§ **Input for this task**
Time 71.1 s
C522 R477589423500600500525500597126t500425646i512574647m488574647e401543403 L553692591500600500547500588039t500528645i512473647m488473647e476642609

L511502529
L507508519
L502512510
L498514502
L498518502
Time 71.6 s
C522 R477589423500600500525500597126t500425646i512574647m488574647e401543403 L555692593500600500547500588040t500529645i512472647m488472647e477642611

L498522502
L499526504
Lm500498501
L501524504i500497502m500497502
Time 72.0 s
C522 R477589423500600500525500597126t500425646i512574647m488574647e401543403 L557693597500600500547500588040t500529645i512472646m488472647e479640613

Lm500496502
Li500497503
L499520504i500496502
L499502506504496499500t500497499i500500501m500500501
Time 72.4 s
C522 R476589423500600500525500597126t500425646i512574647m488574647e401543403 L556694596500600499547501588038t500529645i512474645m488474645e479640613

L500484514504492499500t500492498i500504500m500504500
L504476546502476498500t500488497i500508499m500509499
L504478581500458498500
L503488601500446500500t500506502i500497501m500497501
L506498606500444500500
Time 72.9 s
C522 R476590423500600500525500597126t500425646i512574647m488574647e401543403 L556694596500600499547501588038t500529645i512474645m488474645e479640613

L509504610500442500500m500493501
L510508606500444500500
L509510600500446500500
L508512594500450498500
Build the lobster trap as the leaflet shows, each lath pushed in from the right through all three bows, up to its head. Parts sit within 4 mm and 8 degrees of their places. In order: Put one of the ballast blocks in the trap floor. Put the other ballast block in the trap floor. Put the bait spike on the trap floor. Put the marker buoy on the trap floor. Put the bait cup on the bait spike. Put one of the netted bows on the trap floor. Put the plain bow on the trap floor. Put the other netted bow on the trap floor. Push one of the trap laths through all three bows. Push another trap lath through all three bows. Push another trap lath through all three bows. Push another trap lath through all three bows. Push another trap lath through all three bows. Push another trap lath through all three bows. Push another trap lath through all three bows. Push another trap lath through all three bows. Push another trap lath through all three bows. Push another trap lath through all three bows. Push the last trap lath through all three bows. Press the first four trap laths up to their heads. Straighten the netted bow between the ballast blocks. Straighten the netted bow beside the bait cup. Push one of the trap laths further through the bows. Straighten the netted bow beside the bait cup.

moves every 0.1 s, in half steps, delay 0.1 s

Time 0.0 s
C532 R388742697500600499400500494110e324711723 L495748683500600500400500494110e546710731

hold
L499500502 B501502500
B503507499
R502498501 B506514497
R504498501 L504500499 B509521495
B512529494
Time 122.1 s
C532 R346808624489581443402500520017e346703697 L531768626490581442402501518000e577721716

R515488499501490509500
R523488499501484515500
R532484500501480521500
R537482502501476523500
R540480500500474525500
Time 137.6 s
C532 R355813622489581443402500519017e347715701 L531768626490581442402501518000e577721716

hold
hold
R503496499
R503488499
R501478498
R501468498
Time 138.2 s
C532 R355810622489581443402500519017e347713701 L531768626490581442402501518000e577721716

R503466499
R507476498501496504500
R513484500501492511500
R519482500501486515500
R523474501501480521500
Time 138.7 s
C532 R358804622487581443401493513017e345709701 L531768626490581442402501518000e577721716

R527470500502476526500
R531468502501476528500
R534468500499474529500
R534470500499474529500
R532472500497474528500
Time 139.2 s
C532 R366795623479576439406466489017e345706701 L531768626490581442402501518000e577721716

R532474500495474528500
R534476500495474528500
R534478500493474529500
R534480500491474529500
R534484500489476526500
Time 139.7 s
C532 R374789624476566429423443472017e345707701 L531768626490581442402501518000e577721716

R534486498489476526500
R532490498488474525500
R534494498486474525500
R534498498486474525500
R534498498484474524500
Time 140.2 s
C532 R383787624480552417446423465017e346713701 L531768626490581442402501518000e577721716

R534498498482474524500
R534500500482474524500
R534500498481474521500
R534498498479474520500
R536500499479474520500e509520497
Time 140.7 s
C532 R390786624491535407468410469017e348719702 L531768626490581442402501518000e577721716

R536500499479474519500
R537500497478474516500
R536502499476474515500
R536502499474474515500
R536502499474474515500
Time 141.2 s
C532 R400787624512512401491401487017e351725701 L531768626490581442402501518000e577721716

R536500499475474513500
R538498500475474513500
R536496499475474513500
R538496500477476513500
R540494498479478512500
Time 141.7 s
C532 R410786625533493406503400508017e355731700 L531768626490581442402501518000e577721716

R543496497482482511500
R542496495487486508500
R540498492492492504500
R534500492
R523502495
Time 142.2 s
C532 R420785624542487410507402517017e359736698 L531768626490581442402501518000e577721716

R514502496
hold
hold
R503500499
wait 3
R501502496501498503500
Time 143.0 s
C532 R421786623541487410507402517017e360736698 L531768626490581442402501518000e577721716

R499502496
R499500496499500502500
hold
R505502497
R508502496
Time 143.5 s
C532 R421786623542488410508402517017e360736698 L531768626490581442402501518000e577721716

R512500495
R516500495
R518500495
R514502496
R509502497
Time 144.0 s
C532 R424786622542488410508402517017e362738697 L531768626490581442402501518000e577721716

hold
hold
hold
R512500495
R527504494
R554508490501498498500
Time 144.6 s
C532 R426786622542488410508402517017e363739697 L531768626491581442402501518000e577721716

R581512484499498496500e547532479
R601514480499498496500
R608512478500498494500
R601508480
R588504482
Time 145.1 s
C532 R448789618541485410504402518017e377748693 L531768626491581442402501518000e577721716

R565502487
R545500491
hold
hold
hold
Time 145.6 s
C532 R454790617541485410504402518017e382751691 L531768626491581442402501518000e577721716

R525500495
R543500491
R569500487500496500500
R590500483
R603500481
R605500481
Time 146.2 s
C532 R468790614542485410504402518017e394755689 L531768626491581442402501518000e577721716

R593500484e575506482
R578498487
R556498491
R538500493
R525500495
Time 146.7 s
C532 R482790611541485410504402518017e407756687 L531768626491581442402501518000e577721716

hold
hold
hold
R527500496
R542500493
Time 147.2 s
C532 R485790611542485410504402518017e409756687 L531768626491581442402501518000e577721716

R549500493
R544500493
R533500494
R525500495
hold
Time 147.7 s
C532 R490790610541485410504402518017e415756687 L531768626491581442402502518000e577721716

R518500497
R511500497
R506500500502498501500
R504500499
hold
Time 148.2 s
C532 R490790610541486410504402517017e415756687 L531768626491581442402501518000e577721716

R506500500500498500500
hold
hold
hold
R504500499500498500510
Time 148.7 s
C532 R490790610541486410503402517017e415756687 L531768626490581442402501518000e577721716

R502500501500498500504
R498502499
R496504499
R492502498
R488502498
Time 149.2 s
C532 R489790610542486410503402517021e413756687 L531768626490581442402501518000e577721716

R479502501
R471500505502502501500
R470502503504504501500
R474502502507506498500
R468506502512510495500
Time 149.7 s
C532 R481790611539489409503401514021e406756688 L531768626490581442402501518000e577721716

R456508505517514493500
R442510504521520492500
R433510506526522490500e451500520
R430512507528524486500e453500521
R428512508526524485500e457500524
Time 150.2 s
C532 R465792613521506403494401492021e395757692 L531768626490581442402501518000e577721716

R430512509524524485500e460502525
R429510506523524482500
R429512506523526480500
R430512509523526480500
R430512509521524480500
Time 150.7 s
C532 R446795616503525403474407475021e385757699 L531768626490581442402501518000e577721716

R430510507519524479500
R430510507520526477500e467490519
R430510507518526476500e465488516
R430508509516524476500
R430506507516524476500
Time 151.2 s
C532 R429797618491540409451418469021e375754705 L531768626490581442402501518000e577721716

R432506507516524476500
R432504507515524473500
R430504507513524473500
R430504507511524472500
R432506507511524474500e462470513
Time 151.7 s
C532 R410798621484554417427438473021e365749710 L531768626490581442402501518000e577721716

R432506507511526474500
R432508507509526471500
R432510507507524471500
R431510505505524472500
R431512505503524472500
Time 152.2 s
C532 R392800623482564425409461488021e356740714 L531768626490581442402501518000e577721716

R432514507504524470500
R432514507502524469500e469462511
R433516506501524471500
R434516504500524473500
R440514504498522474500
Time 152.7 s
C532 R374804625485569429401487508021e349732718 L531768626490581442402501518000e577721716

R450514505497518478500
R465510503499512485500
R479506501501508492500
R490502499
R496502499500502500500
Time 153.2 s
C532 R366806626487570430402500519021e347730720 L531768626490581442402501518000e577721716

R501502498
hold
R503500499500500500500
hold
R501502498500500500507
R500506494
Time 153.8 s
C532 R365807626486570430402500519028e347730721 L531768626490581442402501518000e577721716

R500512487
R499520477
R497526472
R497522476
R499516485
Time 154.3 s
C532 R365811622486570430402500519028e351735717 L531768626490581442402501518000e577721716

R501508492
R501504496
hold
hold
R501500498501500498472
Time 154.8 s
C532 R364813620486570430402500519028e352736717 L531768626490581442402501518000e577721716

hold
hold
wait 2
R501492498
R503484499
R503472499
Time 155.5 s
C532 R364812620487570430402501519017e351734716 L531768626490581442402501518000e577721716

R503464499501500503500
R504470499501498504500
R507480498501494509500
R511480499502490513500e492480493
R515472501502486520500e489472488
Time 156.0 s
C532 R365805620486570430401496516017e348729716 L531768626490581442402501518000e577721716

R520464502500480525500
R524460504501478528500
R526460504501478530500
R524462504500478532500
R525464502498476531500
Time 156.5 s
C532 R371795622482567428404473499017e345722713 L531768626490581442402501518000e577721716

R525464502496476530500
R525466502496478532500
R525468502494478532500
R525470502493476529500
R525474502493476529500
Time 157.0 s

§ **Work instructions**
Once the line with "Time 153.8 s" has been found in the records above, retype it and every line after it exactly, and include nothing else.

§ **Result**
Time 153.8 s
C532 R365807626486570430402500519028e347730721 L531768626490581442402501518000e577721716

R500512487
R499520477
R497526472
R497522476
R499516485
Time 154.3 s
C532 R365811622486570430402500519028e351735717 L531768626490581442402501518000e577721716

R501508492
R501504496
hold
hold
R501500498501500498472
Time 154.8 s
C532 R364813620486570430402500519028e352736717 L531768626490581442402501518000e577721716

hold
hold
wait 2
R501492498
R503484499
R503472499
Time 155.5 s
C532 R364812620487570430402501519017e351734716 L531768626490581442402501518000e577721716

R503464499501500503500
R504470499501498504500
R507480498501494509500
R511480499502490513500e492480493
R515472501502486520500e489472488
Time 156.0 s
C532 R365805620486570430401496516017e348729716 L531768626490581442402501518000e577721716

R520464502500480525500
R524460504501478528500
R526460504501478530500
R524462504500478532500
R525464502498476531500
Time 156.5 s
C532 R371795622482567428404473499017e345722713 L531768626490581442402501518000e577721716

R525464502496476530500
R525466502496478532500
R525468502494478532500
R525470502493476529500
R525474502493476529500
Time 157.0 s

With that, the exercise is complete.